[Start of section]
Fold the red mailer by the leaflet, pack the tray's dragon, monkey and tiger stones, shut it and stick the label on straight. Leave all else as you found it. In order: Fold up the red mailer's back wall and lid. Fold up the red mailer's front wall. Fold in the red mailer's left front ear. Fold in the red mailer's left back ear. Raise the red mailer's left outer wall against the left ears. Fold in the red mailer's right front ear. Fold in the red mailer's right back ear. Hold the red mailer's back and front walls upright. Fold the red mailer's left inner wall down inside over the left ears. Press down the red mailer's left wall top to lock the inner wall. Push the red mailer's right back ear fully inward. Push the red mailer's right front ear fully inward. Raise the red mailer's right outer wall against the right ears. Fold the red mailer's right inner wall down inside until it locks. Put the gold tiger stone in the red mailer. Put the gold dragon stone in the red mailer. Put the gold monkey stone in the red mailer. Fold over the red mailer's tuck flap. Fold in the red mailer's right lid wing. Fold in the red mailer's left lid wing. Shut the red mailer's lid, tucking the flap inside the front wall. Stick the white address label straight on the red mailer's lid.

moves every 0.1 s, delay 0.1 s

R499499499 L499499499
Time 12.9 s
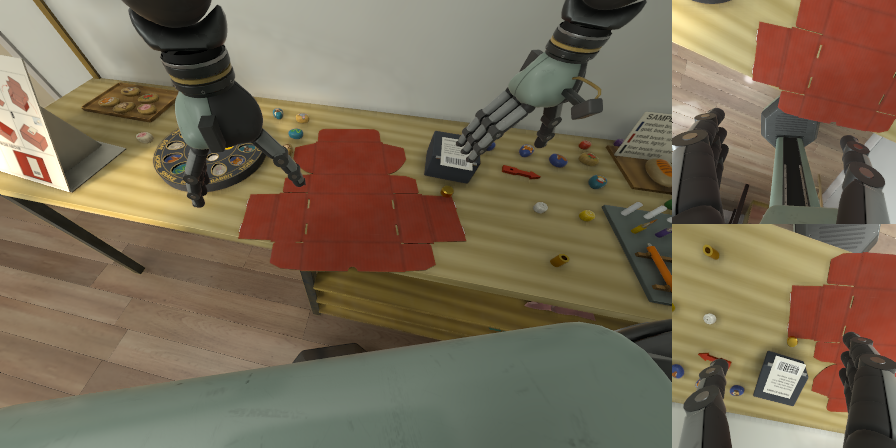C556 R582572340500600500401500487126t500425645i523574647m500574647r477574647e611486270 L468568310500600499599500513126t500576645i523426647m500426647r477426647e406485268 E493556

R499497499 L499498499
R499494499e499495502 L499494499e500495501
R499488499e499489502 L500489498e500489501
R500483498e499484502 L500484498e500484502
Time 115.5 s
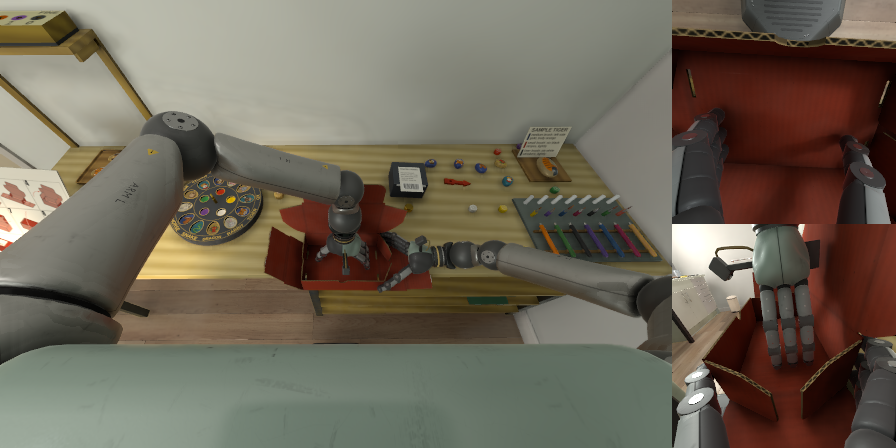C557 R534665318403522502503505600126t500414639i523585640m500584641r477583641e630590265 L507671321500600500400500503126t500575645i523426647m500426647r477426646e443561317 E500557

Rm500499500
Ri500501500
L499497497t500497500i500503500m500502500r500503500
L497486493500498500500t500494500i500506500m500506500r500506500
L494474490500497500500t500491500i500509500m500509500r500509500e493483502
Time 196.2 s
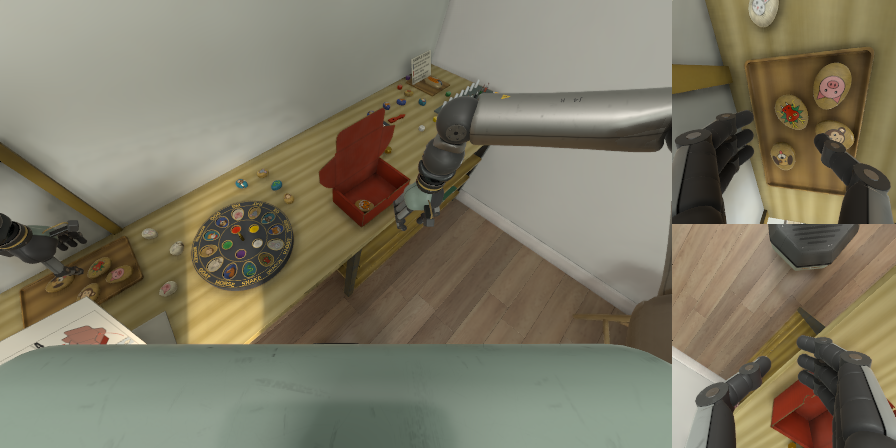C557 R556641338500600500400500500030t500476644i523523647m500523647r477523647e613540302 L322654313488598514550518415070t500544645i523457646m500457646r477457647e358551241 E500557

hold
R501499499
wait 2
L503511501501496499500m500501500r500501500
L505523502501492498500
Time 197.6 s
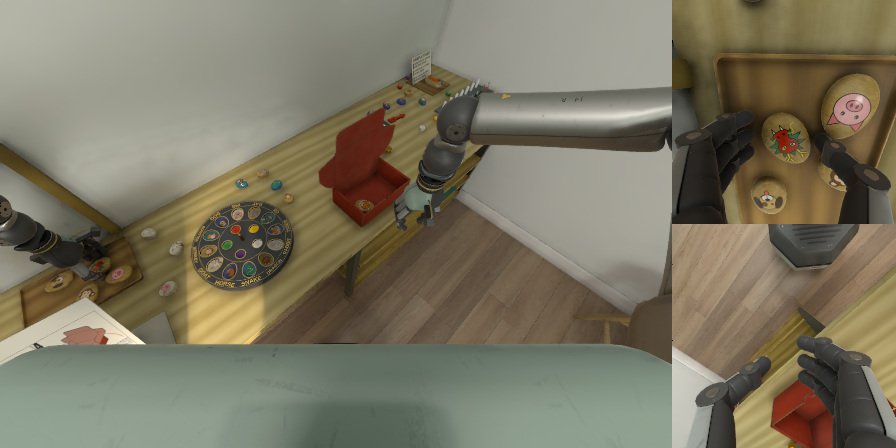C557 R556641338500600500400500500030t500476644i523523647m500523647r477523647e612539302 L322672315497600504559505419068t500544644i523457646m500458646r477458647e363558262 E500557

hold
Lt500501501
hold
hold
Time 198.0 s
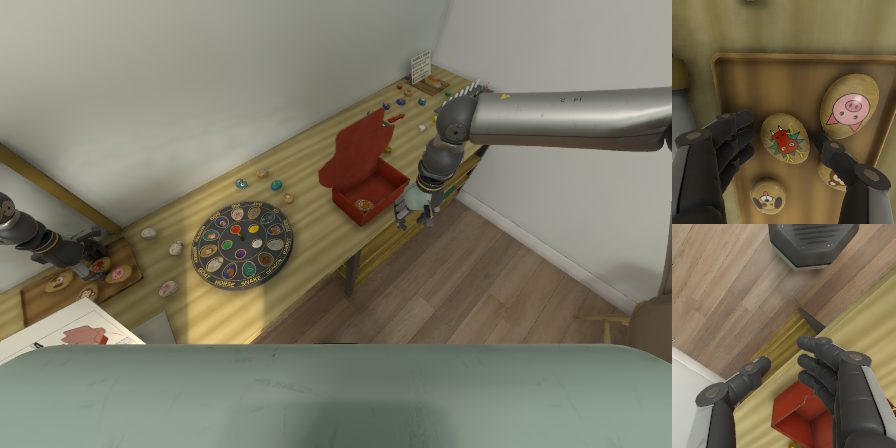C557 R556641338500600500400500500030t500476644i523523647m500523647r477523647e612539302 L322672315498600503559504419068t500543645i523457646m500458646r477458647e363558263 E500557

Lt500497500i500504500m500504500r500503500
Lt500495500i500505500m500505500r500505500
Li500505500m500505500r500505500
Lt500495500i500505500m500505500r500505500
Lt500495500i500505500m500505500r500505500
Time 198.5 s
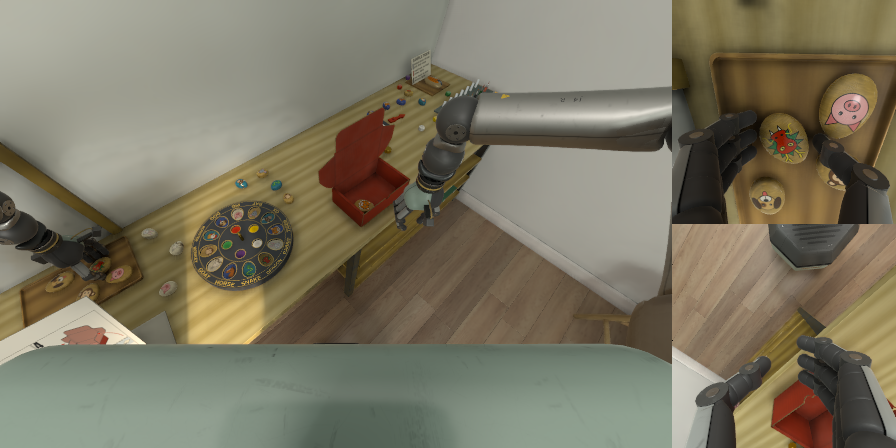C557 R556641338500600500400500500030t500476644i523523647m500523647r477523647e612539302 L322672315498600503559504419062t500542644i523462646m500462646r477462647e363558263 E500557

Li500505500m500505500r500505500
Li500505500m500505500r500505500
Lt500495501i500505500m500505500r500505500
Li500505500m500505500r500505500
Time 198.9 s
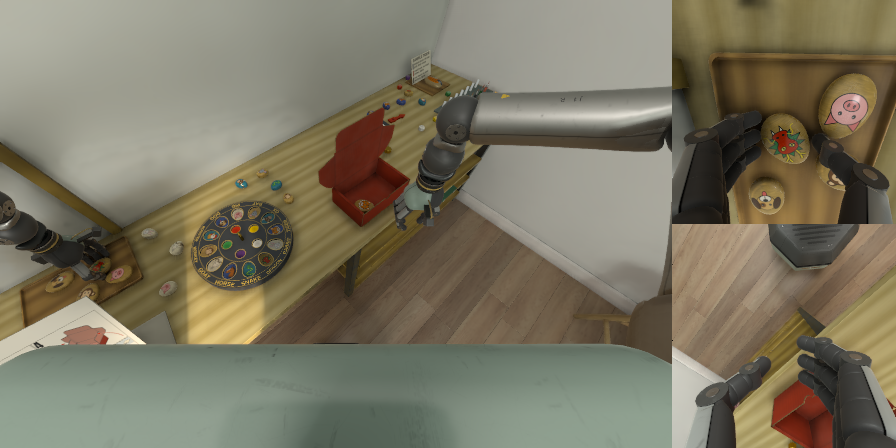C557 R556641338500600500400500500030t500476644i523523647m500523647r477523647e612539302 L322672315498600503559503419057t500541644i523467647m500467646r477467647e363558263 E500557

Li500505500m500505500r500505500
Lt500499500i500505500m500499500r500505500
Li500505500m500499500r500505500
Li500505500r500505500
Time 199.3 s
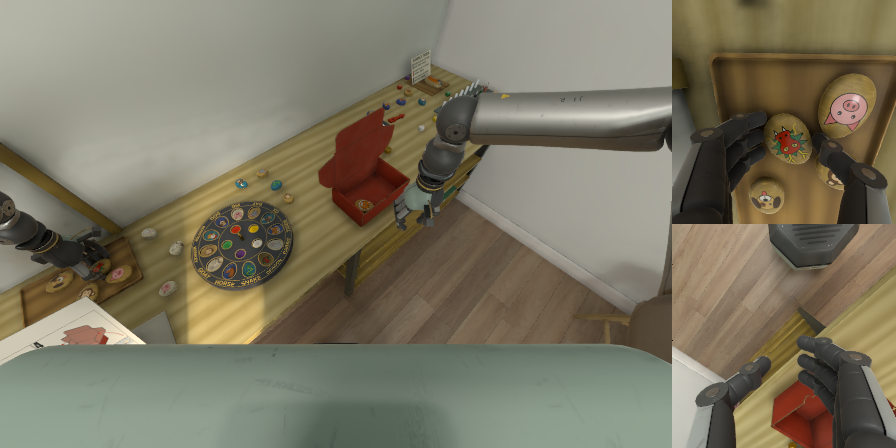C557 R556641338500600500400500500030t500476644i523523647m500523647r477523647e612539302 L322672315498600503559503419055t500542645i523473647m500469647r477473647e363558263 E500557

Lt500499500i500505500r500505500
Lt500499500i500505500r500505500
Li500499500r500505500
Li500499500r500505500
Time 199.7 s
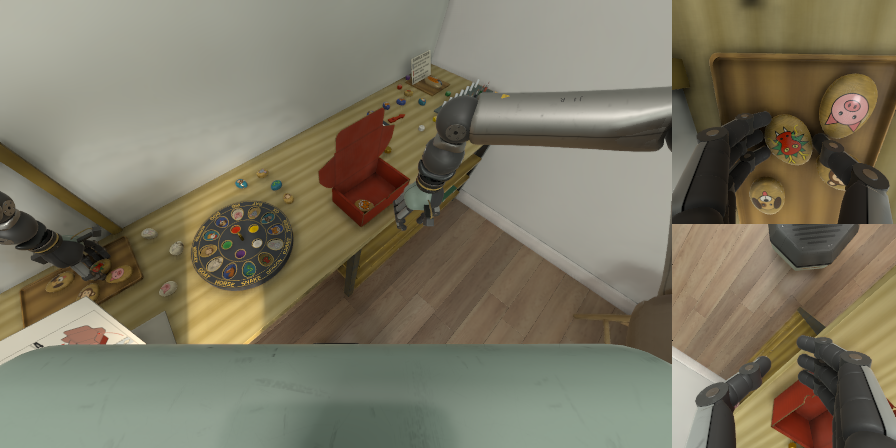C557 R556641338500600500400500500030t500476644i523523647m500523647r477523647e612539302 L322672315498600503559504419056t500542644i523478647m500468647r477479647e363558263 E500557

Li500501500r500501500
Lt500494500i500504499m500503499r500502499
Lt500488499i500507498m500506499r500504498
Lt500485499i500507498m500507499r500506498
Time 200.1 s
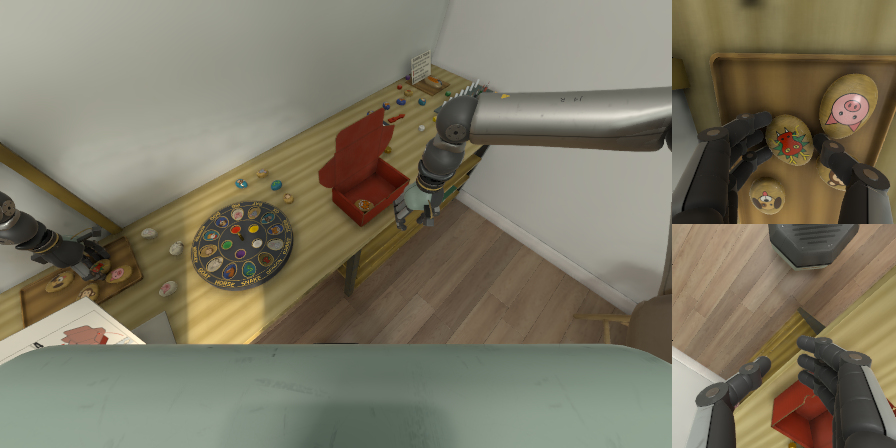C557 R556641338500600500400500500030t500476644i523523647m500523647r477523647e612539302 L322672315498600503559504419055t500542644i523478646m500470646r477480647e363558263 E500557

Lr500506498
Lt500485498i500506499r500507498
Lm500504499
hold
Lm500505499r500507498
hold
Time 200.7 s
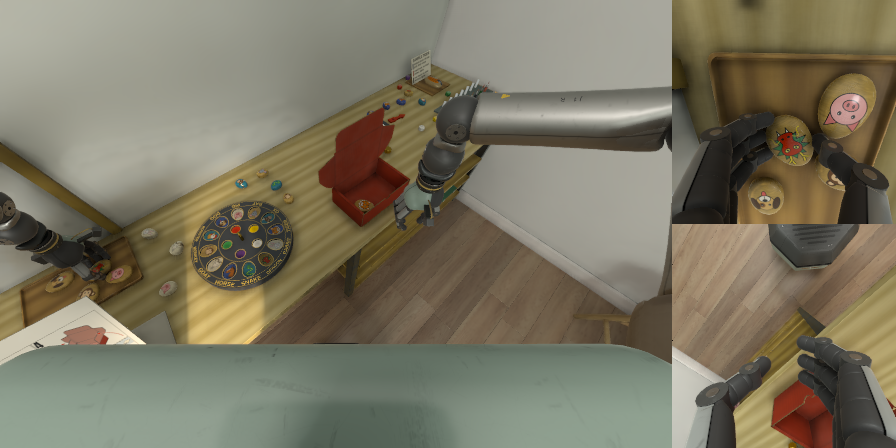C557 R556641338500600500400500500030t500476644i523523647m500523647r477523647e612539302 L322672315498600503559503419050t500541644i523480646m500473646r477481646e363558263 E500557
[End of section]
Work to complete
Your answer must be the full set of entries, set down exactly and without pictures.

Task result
Fold the red mailer by the leaflet, pack the tray's dragon, monkey and tiger stones, shut it and stick the label on straight. Leave all else as you found it. In order: Fold up the red mailer's back wall and lid. Fold up the red mailer's front wall. Fold in the red mailer's left front ear. Fold in the red mailer's left back ear. Raise the red mailer's left outer wall against the left ears. Fold in the red mailer's right front ear. Fold in the red mailer's right back ear. Hold the red mailer's back and front walls upright. Fold the red mailer's left inner wall down inside over the left ears. Press down the red mailer's left wall top to lock the inner wall. Push the red mailer's right back ear fully inward. Push the red mailer's right front ear fully inward. Raise the red mailer's right outer wall against the right ears. Fold the red mailer's right inner wall down inside until it locks. Put the gold tiger stone in the red mailer. Put the gold dragon stone in the red mailer. Put the gold monkey stone in the red mailer. Fold over the red mailer's tuck flap. Fold in the red mailer's right lid wing. Fold in the red mailer's left lid wing. Shut the red mailer's lid, tucking the flap inside the front wall. Stick the white address label straight on the red mailer's lid.

moves every 0.1 s, delay 0.1 s

R499499499 L499499499
Time 12.9 s
C556 R582572340500600500401500487126t500425645i523574647m500574647r477574647e611486270 L468568310500600499599500513126t500576645i523426647m500426647r477426647e406485268 E493556

R499497499 L499498499
R499494499e499495502 L499494499e500495501
R499488499e499489502 L500489498e500489501
R500483498e499484502 L500484498e500484502
Time 115.5 s
C557 R534665318403522502503505600126t500414639i523585640m500584641r477583641e630590265 L507671321500600500400500503126t500575645i523426647m500426647r477426646e443561317 E500557

Rm500499500
Ri500501500
L499497497t500497500i500503500m500502500r500503500
L497486493500498500500t500494500i500506500m500506500r500506500
L494474490500497500500t500491500i500509500m500509500r500509500e493483502
Time 196.2 s
C557 R556641338500600500400500500030t500476644i523523647m500523647r477523647e613540302 L322654313488598514550518415070t500544645i523457646m500457646r477457647e358551241 E500557

hold
R501499499
wait 2
L503511501501496499500m500501500r500501500
L505523502501492498500
Time 197.6 s
C557 R556641338500600500400500500030t500476644i523523647m500523647r477523647e612539302 L322672315497600504559505419068t500544644i523457646m500458646r477458647e363558262 E500557

hold
Lt500501501
hold
hold
Time 198.0 s
C557 R556641338500600500400500500030t500476644i523523647m500523647r477523647e612539302 L322672315498600503559504419068t500543645i523457646m500458646r477458647e363558263 E500557

Lt500497500i500504500m500504500r500503500
Lt500495500i500505500m500505500r500505500
Li500505500m500505500r500505500
Lt500495500i500505500m500505500r500505500
Lt500495500i500505500m500505500r500505500
Time 198.5 s
C557 R556641338500600500400500500030t500476644i523523647m500523647r477523647e612539302 L322672315498600503559504419062t500542644i523462646m500462646r477462647e363558263 E500557

Li500505500m500505500r500505500
Li500505500m500505500r500505500
Lt500495501i500505500m500505500r500505500
Li500505500m500505500r500505500
Time 198.9 s
C557 R556641338500600500400500500030t500476644i523523647m500523647r477523647e612539302 L322672315498600503559503419057t500541644i523467647m500467646r477467647e363558263 E500557

Li500505500m500505500r500505500
Lt500499500i500505500m500499500r500505500
Li500505500m500499500r500505500
Li500505500r500505500
Time 199.3 s
C557 R556641338500600500400500500030t500476644i523523647m500523647r477523647e612539302 L322672315498600503559503419055t500542645i523473647m500469647r477473647e363558263 E500557

Lt500499500i500505500r500505500
Lt500499500i500505500r500505500
Li500499500r500505500
Li500499500r500505500
Time 199.7 s
C557 R556641338500600500400500500030t500476644i523523647m500523647r477523647e612539302 L322672315498600503559504419056t500542644i523478647m500468647r477479647e363558263 E500557

Li500501500r500501500
Lt500494500i500504499m500503499r500502499
Lt500488499i500507498m500506499r500504498
Lt500485499i500507498m500507499r500506498
Time 200.1 s
C557 R556641338500600500400500500030t500476644i523523647m500523647r477523647e612539302 L322672315498600503559504419055t500542644i523478646m500470646r477480647e363558263 E500557

Lr500506498
Lt500485498i500506499r500507498
Lm500504499
hold
Lm500505499r500507498
hold
Time 200.7 s
C557 R556641338500600500400500500030t500476644i523523647m500523647r477523647e612539302 L322672315498600503559503419050t500541644i523480646m500473646r477481646e363558263 E500557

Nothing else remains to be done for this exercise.